Recognizing the university’s need to better engage with its community, the program initially welcomed students from underserved areas in the District. CSP has expanded over the decades and now attracts students from all over the nation, including U.S. territories such as Puerto Rico and Guam.
Even though she is far from her native Guam, Marah Rosales (COL ’22) has found that CSP cultivated a welcoming environment as she transitions to her new home at Georgetown. “Even if I wasn’t able to talk to everyone in CSP, I know that if I see their face in the hallway, or outside in the campus, I feel a sense of community,” she said. “I know that they’re always going to be there to support me because we are all going through the same things.”

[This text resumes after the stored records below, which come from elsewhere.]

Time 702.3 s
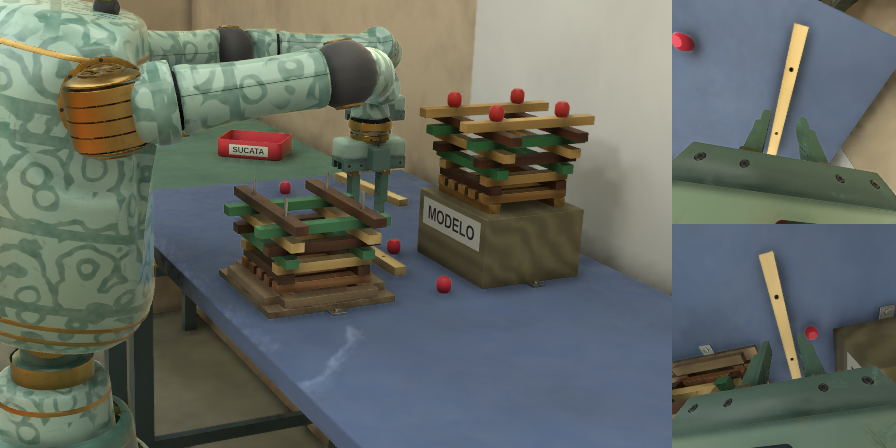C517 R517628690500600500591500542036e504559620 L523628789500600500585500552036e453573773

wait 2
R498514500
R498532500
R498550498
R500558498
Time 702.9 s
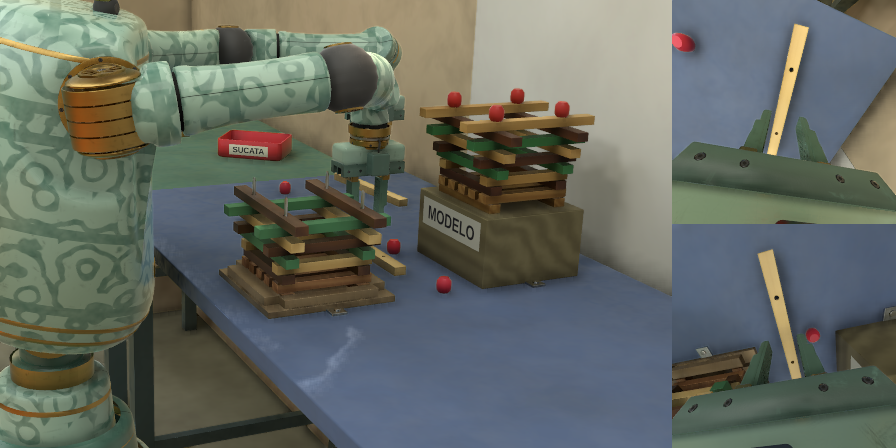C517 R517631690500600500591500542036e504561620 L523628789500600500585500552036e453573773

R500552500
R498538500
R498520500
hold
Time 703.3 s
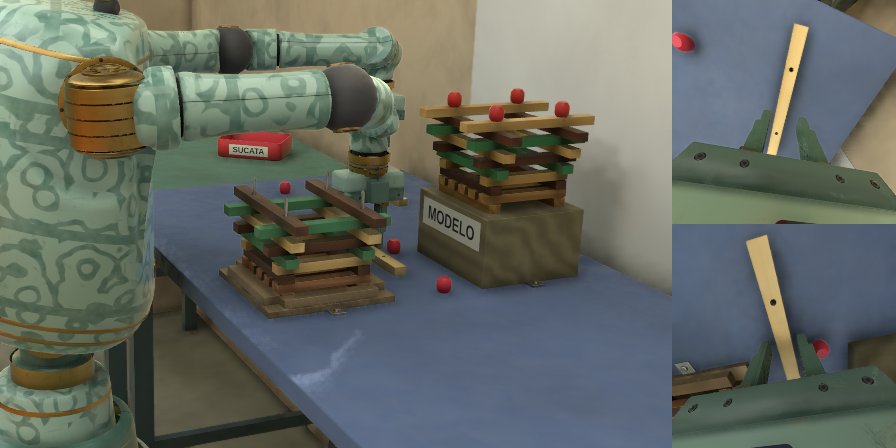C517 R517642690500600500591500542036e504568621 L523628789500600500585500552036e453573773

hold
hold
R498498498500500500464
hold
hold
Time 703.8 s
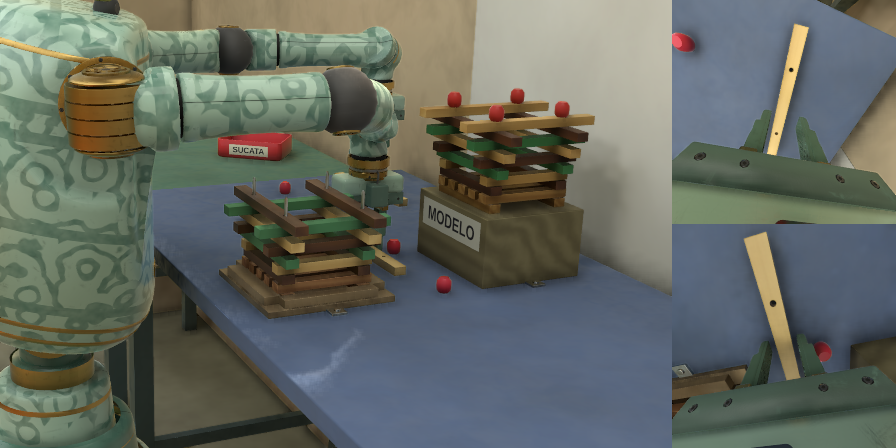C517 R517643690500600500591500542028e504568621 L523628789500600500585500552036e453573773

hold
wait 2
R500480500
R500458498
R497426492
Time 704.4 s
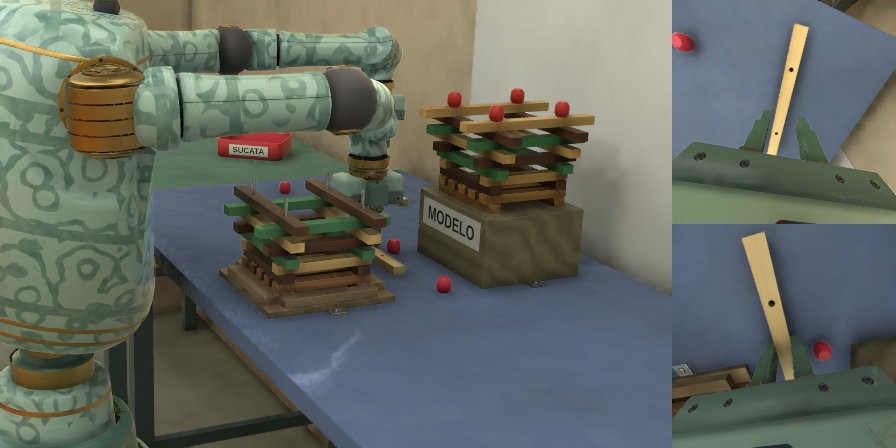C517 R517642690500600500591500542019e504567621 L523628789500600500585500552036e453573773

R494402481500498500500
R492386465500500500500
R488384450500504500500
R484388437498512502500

As another first year, Neri acknowledges the significance CSP has played in her life as well, and it is something she wants to preserve at Georgetown.
“CSP provides that community that we talk about. It’s not something that can be written down on paper—it’s something that’s felt,” she said. “Just being part of this community makes me want to give back, keep this program alive because it has done so much for me.”
Faculty members, as well as students, find the program rewarding.
Academic Director of CSP Elizabeth Velez (GSAS ’83) has worked with the program for 38 years. She is also a professor in the Women and Gender Studies program and fell in love with CSP during her first years at Georgetown. “If I could have just made up a job that would have been the best job of my life, it’s this one,” she said. “Working with these students is just a joyful experience, in the classroom, out of the classroom”
Devita Bishundat, director of CSP, views it as a major asset to the Georgetown community as a whole. “The Community Scholars Program is Georgetown at its best. It lives out many of the Jesuit values including academic excellence, cura personalis, and community in diversity,” she wrote in an email to the Voice. “It truly is the soul of Georgetown.”
With the commemoration of its 50th anniversary, the CSP community hopes there will be plenty more scholars to walk through its door.
“The care they pour into one another is nothing short of beautiful,” Bishundat wrote. “The Scholars go on to be change makers on campus and beyond the front gates, and to say we’ve been doing this for 50 years now is a gift—one worth celebrating.”